Streaming now exceeds broadcast TV viewing, study shows

The percentage streaming represents of all TV viewing has nearly doubled in two years.

Netflix and YouTube are the most popular streaming services with streaming now exceeding broadcast TV viewing but lagging far behind cable TV, according to a new Nielsen monthly measuring report called The Gauge.

About 26% of TV viewing at home is streaming, just ahead of broadcast TV (25%) but behind cable TV (39%). The remainder is DVD or on-demand.

Netflix and YouTube are at 6% each, followed by Hulu (3%), Amazon Prime (2%) and Disney+ (1%). Rival services such as BET+, Peacock, Tubi, Crackle, HBO Max, Apple TV+, Shudder and Paramount+ are part of the other 8%.

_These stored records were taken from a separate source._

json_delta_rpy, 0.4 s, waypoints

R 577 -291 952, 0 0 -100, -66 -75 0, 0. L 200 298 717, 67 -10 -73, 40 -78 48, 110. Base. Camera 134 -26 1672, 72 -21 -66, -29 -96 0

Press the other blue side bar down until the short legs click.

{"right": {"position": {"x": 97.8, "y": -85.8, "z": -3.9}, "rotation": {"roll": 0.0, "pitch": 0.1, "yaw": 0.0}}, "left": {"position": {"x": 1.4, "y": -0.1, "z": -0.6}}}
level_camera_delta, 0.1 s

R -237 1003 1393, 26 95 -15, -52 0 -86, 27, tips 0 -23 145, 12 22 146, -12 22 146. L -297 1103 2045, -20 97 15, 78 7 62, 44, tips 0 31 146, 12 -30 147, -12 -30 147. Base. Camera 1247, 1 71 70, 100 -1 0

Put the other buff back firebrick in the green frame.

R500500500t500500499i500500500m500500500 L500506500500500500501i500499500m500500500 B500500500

But streaming is gaining quickly. In 2019, streaming represented just 14% of viewing. So as a percentage, it has nearly doubled its share in just two years. NIelsen told The New York Times the percentage could rise to 33% by the end of the year.

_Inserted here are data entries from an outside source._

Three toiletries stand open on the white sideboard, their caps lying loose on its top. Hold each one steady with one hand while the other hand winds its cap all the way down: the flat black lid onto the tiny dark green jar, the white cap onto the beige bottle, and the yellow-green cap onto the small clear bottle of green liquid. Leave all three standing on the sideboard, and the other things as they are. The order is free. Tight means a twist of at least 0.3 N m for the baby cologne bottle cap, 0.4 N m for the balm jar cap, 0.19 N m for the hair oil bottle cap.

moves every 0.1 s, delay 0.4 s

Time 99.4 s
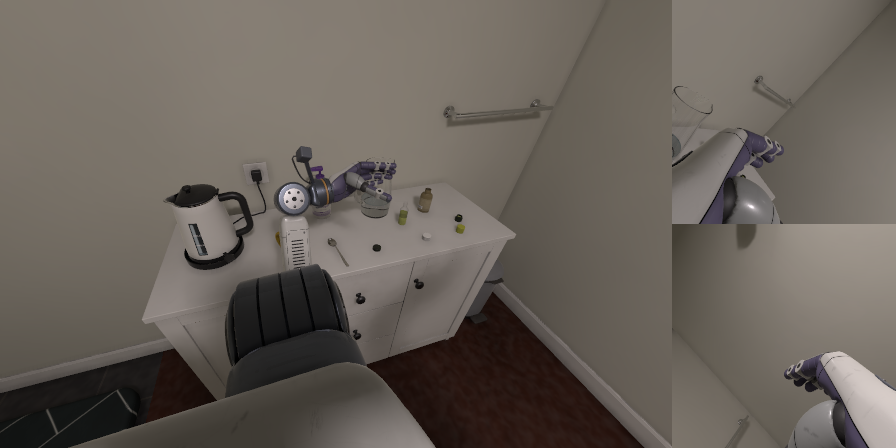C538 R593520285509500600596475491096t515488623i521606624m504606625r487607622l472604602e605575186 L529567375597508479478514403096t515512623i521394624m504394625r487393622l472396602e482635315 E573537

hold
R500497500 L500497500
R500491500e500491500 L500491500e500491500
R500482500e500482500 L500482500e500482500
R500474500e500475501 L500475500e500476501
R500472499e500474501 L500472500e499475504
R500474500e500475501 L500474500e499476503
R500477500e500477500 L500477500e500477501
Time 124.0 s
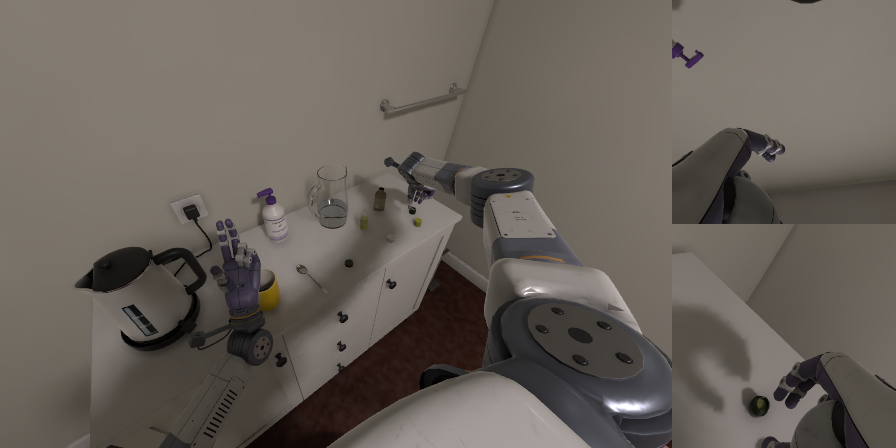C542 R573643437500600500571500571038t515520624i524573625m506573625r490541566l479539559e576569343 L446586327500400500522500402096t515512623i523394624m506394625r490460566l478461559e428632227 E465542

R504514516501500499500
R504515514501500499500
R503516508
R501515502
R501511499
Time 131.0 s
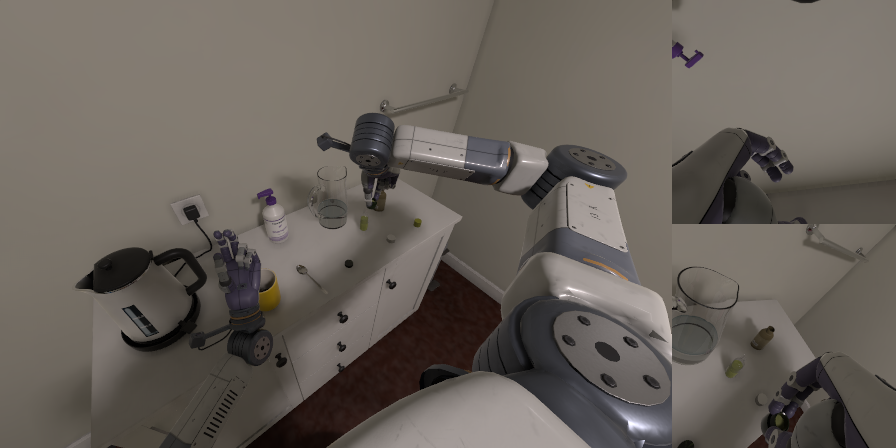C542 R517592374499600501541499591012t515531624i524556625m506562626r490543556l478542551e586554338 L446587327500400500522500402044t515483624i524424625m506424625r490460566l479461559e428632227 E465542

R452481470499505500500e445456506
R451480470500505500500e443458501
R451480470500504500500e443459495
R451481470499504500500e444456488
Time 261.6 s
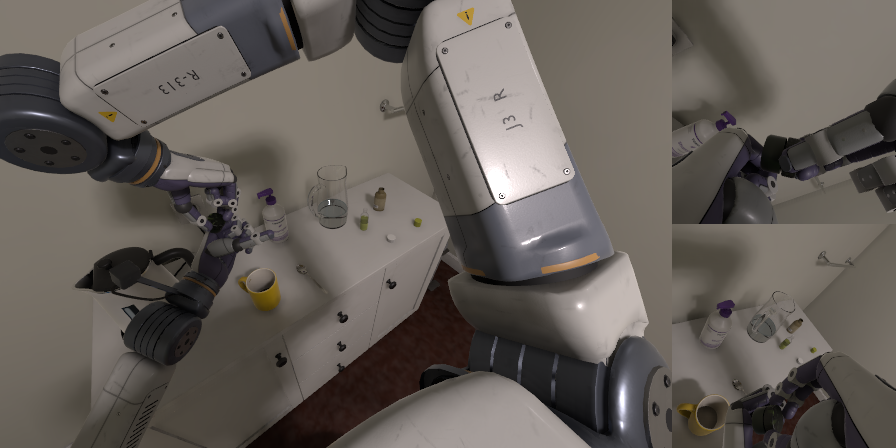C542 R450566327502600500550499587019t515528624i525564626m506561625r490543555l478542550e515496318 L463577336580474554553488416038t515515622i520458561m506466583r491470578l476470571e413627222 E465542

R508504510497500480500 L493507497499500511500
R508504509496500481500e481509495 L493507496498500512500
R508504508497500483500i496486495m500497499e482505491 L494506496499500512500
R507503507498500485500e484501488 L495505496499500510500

Streaming was virtually nonexistent ten years ago, but has transformed how people are consuming television today.

This Nielsen study is holistic. It doesn’t release info on any individual program on a streaming service.

And it is hardly complete and may be underreporting streaming viewing. Why? Nielsen’s newly named Gauge uses TV viewing in 14,000 homes catching internet traffic that passes through a router but does not count phone, tablet, desktop or laptop viewing.

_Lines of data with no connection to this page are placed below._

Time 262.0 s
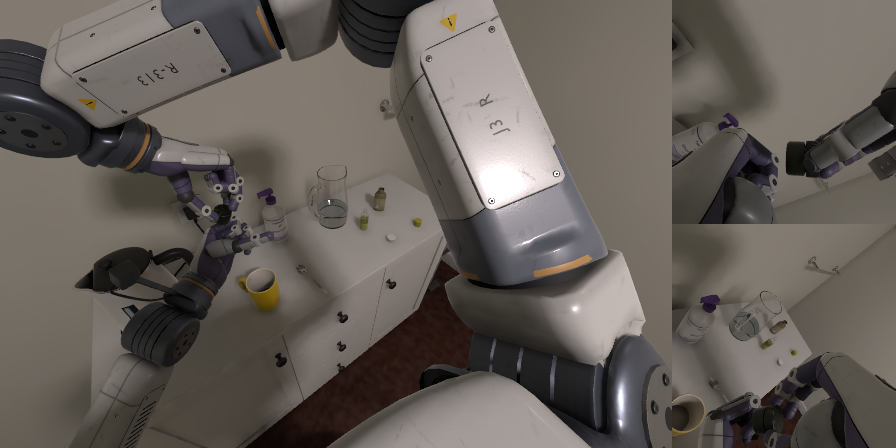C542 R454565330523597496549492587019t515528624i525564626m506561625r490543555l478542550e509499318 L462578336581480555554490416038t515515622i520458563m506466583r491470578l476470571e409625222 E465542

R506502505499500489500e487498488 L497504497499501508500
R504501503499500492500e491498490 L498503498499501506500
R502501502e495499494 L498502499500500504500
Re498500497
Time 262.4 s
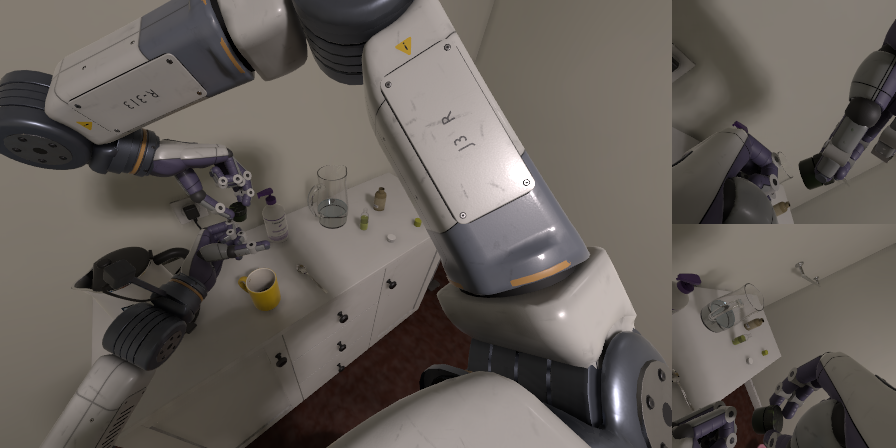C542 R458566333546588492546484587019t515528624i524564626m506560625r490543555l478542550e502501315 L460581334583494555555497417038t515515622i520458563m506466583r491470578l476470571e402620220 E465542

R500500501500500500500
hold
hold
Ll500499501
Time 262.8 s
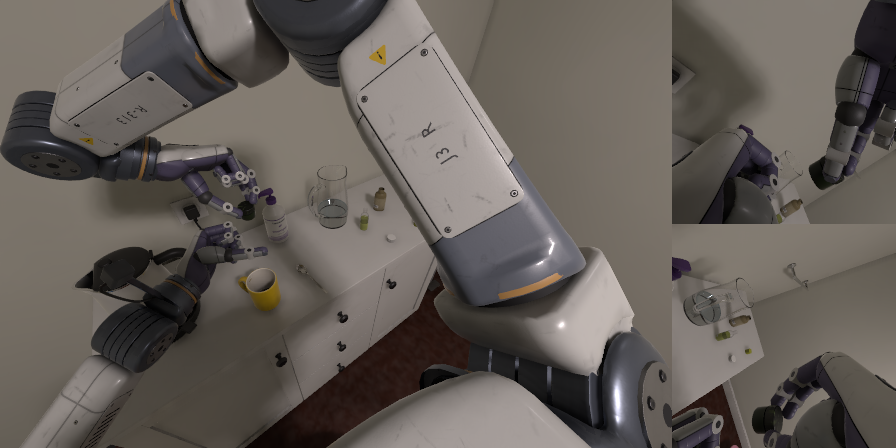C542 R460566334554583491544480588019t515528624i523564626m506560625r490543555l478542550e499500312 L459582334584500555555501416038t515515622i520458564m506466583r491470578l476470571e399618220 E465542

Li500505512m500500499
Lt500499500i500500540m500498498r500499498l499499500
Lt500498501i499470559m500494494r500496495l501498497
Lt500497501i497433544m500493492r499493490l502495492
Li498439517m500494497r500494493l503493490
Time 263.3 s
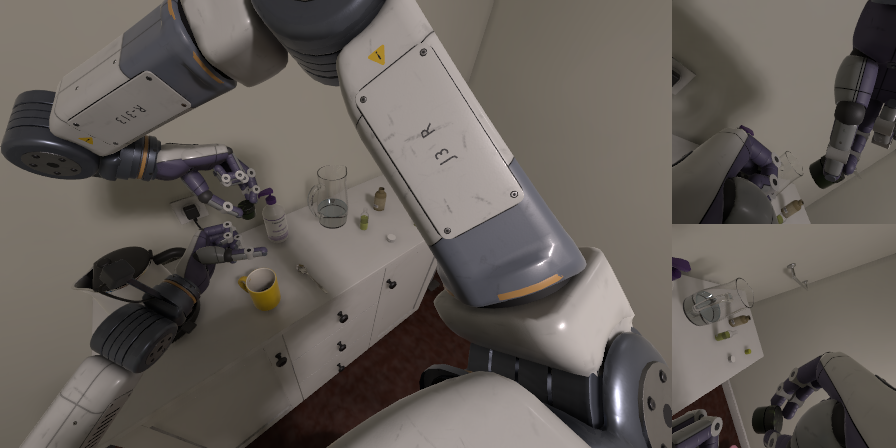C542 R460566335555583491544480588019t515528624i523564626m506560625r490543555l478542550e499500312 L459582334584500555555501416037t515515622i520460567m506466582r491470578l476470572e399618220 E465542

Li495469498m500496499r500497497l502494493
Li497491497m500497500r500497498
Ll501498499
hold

It also uses different, less accurate audio recognition technology to provide a top 10 of most popular streaming original TV series, acquired TV series and movies across multiple platforms using millions of minutes watched.

The most recent top 10 covering May 17 to May 23 featured “The Handmaid’s Tale” on Hulu on top of the originals list, Netflix’s “Army of the Dead” as most popular film and Netflix’s “NCIS” repeats for shows picked up from other networks. Netflix had 8 of the 10 shows on the original list and all 10 on the acquired list but just half of films, with Disney covering four of the top 10.

In the olden days, say, a decade ago, when broadcast and even cable TV dominated, tracking viewership and popularity wasn’t that difficult.

Nielsen, which tracks TV viewing for advertisers, provided reasonable measures for broadcast and cable. While overnight ratings were losing steam thanks to DVR usage, at least Nielsen provided numbers including DVRs for up to a week after the fact. We as TV reporters at least had a sense what was doing well and what wasn’t.

But the advent of streaming services and on-demand viewing has muddied the waters. Netflix will occasionally release cherry-picked numbers that are not remotely apples to apples to what Nielsen measures. Netflix also doesn’t offer data on its borderline or failing shows so it’s often a mystery whether a series will get picked up or not.

And it’s not just Netflix. Other services rarely provide anything close to data on individual shows and how many have viewed them. They don’t need to. Most don’t rely on advertising.

Netflix provides a daily top 10 list but even those only provide a rough gauge since they are ranked without actual viewership statistics. Otherwise, it sometimes mentions how many households watched a particular program the first week or 30 days after it debuted but it counts “viewing” as anyone who sampled just two minutes of a series or movie.